We gift our family gold, found over the last two generations within rivers across the United Kingdom and beyond within our ethical wedding rings.  It is quite common that we have gold from an area of importance to our Clients, such as stone’s throw from a wedding venue or the hills they used to play in as a child.   Alluvial gold from different areas has a unique geochemical fingerprint owing to the geological environment of formation in that location.  This means that the gold from different areas we use in our rings can be uniquely tied to that region, just as both rings of a matching pair can be uniquely tied to each other when being made from the same molten bead of gold.

The birth of our Ethical Wedding Rings

For the last 15 years, prior to Jacqueline & Edward becoming a serious venture, I worked full time as a contaminated land specialist within the environmental sector as I built up J&E with my wife during evenings and weekends.  During that time, I became a chartered scientist, chartered environmentalist and chartered member of water and environmental management.  My job mattered on a moral level, hence I gained additional environmental credentials and was the result of wanting to make a positive difference to the world around me.  Jacqueline & Edward inevitably adopts the same values.  I don’t want to use any metals directly associated with mining, so we use recycled metals in all of our work, after all I spent some of those 15 years remediating the impacts of historically active metalliferous mines in the north of England.  There is plenty of silver, gold and copper already out there and it just needs diverting towards a new existence… one which begins in my workshop and ends in a ring on your finger.

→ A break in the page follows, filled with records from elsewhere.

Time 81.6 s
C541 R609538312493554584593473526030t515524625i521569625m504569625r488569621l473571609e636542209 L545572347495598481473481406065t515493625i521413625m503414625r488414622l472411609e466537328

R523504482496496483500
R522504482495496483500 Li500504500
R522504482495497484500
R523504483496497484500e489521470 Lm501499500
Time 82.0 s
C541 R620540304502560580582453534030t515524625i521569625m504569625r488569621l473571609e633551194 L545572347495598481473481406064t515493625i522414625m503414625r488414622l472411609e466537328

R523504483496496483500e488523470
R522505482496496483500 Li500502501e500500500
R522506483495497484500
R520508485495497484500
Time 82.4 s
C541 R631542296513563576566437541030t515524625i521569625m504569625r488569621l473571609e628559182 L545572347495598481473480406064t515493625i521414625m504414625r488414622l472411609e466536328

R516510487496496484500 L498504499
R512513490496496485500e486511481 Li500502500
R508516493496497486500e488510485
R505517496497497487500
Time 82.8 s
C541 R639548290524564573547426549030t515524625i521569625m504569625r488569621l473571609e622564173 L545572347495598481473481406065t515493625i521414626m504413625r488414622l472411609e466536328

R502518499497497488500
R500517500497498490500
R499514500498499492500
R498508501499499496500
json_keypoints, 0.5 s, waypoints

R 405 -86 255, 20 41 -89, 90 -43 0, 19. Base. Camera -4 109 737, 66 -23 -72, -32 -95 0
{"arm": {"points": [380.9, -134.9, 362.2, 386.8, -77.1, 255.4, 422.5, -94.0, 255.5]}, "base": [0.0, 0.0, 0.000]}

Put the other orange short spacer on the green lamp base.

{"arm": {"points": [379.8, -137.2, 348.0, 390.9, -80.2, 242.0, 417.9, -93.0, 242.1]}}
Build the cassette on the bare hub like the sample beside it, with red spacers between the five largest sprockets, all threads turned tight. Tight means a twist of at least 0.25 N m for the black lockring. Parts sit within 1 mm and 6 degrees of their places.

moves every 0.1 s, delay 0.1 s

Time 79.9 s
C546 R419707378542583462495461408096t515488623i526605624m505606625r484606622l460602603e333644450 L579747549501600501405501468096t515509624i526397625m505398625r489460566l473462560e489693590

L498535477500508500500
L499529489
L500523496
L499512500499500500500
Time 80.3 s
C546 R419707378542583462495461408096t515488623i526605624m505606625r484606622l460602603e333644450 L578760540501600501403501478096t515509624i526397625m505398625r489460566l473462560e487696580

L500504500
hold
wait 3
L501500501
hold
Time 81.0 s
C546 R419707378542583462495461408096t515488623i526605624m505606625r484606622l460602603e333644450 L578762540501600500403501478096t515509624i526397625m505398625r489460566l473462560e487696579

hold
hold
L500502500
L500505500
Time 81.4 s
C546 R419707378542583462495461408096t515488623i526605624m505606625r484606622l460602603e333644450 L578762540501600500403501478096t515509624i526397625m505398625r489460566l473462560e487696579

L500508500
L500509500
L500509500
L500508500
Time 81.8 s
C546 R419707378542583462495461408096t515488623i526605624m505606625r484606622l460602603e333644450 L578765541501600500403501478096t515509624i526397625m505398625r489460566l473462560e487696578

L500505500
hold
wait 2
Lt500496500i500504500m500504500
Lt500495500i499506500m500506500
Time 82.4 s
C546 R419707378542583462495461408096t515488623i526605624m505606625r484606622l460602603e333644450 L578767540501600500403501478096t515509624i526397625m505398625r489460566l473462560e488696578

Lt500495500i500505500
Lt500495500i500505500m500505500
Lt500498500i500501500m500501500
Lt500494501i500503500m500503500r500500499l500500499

Why the name Jacqueline & Edward?

Our company name was inspired by two very special people in my life.  The first is Jacqueline, without who there would be no Jacqueline & Edward.  She is the yin to my yang and keeps the company grounded, organised and fuelled for travelling in the right direction.  You’ll no doubt hear more from her as these blog posts progress.  The second is Edward; Eddie, to those who knew him, or Albert Edward Bell to those who did not.  He was my father.  It is because of him I found my love of gold and because of that passion I eventually created Jacqueline & Edward (with a warm and hefty nudge from Jacqueline of course).  If he was around today, he would have been the hard-grafting old timer who took you out to find gold for your wedding rings with a gold pan in one hand and a flask of hot coffee in the other.

Our Ethos

My wife and I love Jacqueline & Edward.  We love everything it stands for.  It creates eco-friendly wedding rings from sustainable metals.  It ties provenance into people’s rings and creates unique stories that people, including us, cherish forever.  The ring is the only part of your wedding, bar your memories, that you have on your person every day for the rest of your life.  We believe they matter immensely, along with people’s experience buying them.   Jacqueline & Edward combines all the loves in our life into one single place and therefore we get to enjoy them every single day…..  geology, art, science, communication, design and adventure.   Because of this, it will never be a job to us, it is a way of life and has come to define who we are.